Parallel plane - electric field and potential

[Deathnote777]

parallel plane -- electric field and potential

Homework Statement

Consider 2 plate A and B. They are connected with a battery and their distance is halved. What will happen as a whole ?

Homework Equations

The Attempt at a Solution

1. Charge per unit area increase due to increase in electric field.
2. I think the potential difference will not change although there is increase in charges because both A and B 's potential has increased by the same amount. So there will be no change in potential difference.
Am I right ?
I have another question.
1. If one of the plates(connected with battery) is earthed and they are put closer, what would happen ? Will the potential difference, number of charges and electric field change ?
2. If the amount of charges in the plates are fixed. One of the plates,A, is earthed originally. When B is approaching A, the number of charges in A is still constant, but why the potential of B will increase? Isn't it that only the number of charges determines a plate's potential ?Thank you

 

[haruspex]

1. Charge per unit area increase due to increase in electric field.
2. I think the potential difference will not change although there is increase in charges because both A and B 's potential has increased by the same amount. So there will be no change in potential difference.

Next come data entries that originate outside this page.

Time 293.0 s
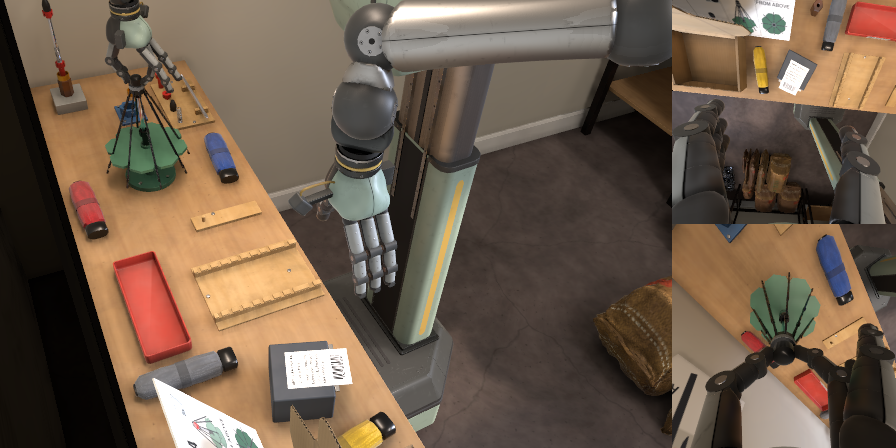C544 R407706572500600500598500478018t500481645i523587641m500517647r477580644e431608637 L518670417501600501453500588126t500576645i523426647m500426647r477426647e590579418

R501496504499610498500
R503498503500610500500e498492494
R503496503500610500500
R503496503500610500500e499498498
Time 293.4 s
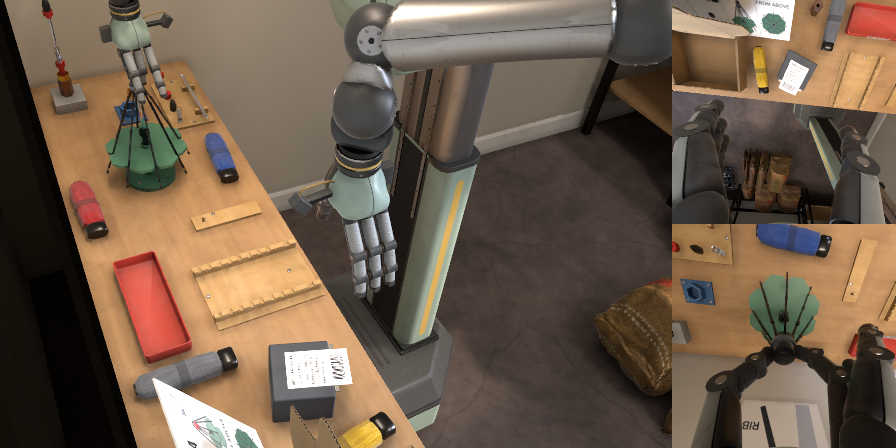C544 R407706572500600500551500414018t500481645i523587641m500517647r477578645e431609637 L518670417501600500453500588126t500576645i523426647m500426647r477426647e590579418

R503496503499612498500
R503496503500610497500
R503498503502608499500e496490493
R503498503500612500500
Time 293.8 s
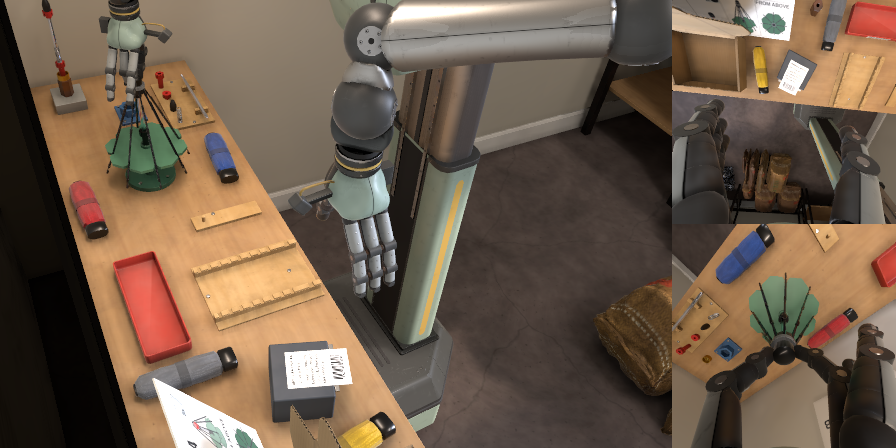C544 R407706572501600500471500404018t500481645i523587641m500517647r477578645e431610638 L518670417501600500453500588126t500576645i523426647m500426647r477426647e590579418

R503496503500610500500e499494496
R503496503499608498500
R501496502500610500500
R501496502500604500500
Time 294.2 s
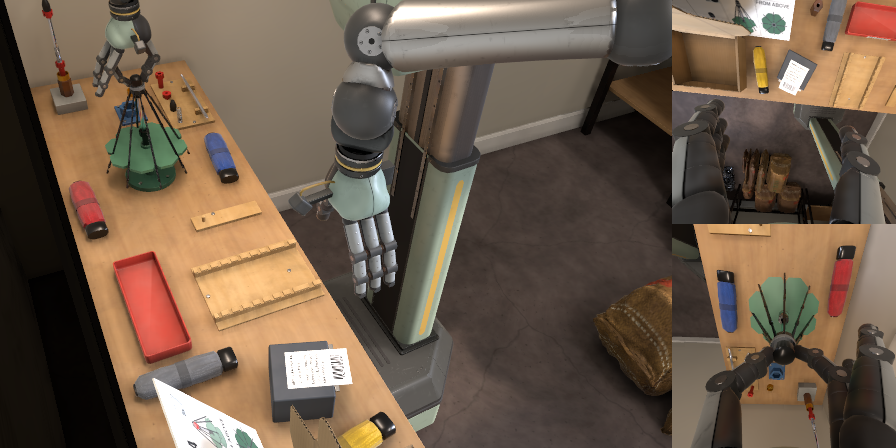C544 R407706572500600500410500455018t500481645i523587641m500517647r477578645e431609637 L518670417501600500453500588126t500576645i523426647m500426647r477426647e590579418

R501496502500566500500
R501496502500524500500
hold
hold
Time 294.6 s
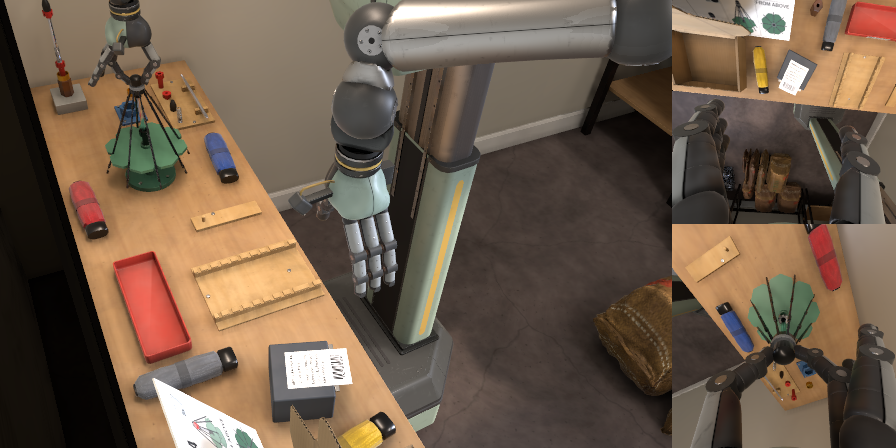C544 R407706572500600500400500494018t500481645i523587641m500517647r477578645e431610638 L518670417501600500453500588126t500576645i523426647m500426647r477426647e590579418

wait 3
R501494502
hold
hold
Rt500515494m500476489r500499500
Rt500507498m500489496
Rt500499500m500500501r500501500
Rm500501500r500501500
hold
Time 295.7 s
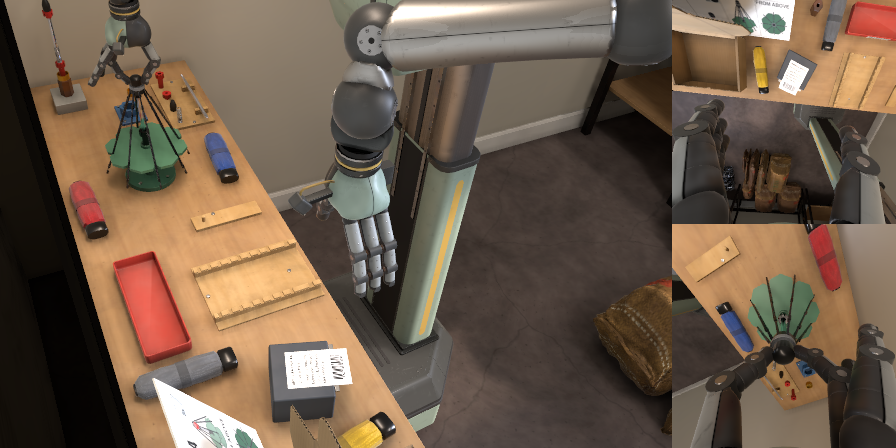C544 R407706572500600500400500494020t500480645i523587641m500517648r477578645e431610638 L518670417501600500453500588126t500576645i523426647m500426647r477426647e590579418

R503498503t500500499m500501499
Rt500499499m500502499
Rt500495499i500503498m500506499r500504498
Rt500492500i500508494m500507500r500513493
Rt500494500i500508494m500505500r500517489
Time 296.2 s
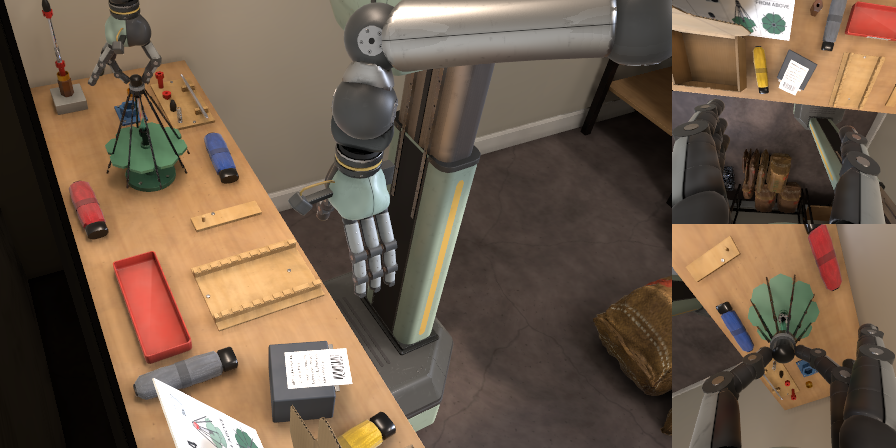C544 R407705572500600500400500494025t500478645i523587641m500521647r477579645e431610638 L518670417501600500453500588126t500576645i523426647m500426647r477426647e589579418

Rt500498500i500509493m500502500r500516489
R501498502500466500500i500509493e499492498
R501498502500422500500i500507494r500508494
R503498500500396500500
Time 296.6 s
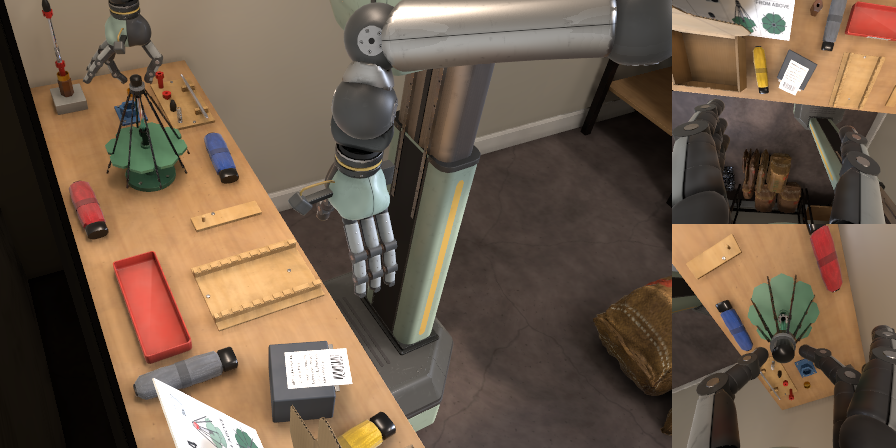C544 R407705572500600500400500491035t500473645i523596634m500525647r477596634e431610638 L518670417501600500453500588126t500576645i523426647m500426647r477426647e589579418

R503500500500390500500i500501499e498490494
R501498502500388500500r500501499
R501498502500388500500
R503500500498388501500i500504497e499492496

Right answer, wrong reason. One has a positive potential and the other negative. If they both increase, keeping a constant difference, then the positive will be more positive and the negative less negative. That fails on grounds of symmetry.
Neither potential changes, yet the charges increase. Do you see how that can be?

1. If one of the plates(connected with battery) is earthed and they are put closer, what would happen ? Will the potential difference, number of charges and electric field change ?

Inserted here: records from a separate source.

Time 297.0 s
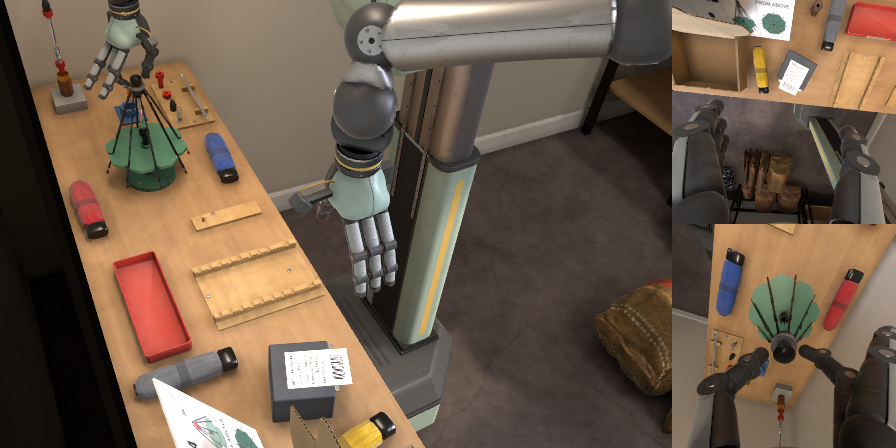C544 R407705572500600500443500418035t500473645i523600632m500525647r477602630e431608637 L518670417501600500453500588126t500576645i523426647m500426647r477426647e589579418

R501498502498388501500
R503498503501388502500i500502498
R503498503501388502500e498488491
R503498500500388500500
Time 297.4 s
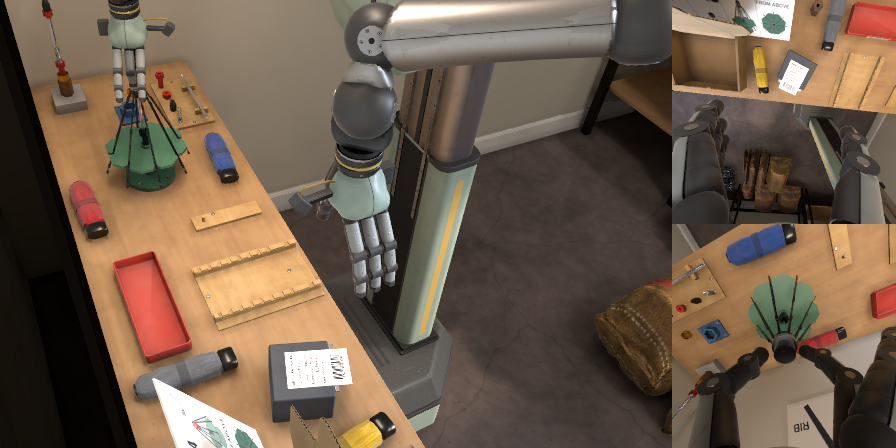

The P.D. is still controlled by the battery, so won't change. As before, the charge will increase.

2. If the amount of charges in the plates are fixed. One of the plates,A, is earthed originally. When B is approaching A, the number of charges in A is still constant, but why the potential of B will increase? Isn't it that only the number of charges determines a plate's potential ?

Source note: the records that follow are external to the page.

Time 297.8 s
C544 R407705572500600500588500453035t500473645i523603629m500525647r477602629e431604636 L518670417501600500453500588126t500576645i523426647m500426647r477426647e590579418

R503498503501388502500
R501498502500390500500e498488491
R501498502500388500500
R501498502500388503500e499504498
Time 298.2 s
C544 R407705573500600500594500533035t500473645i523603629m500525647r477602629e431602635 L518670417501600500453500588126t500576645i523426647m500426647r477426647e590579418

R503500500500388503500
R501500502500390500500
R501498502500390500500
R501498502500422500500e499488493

If A is earthed, its charge will change. Did you mean the charge of B is constant? What do you mean by 'the potential of B will increase'? Do you mean assuming it was positive? What makes you think it would increase? I think the P.D. will decrease.

 

[Deathnote777]

Right answer, wrong reason. One has a positive potential and the other negative. If they both increase, keeping a constant difference, then the positive will be more positive and the negative less negative. That fails on grounds of symmetry.
Neither potential changes, yet the charges increase. Do you see how that can be?

I think I am confused here. Why the potential of a plate will not change when the charge density has increased ? Assume there is one plate only. To my knowledge, increase in charge density in the plate will increase the force exerted on a charged object next to the plate. Hence, potential of that plate is increased, isn't it ?

f A is earthed, its charge will change. Did you mean the charge of B is constant? What do you mean by 'the potential of B will increase'? Do you mean assuming it was positive? What makes you think it would increase? I think the P.D. will decrease.

I assume it is negative

 

[haruspex]

I think I am confused here. Why the potential of a plate will not change when the charge density has increased ? Assume there is one plate only. To my knowledge, increase in charge density in the plate will increase the force exerted on a charged object next to the plate. Hence, potential of that plate is increased, isn't it ?

Yes, but the potential at a point in space is a result of the potentials due to all charges, including the other plate. As the plates are brought closer, the potential due to the other plate is strengthened. This is how capacitors work - they store a high charge without producing such a large voltage.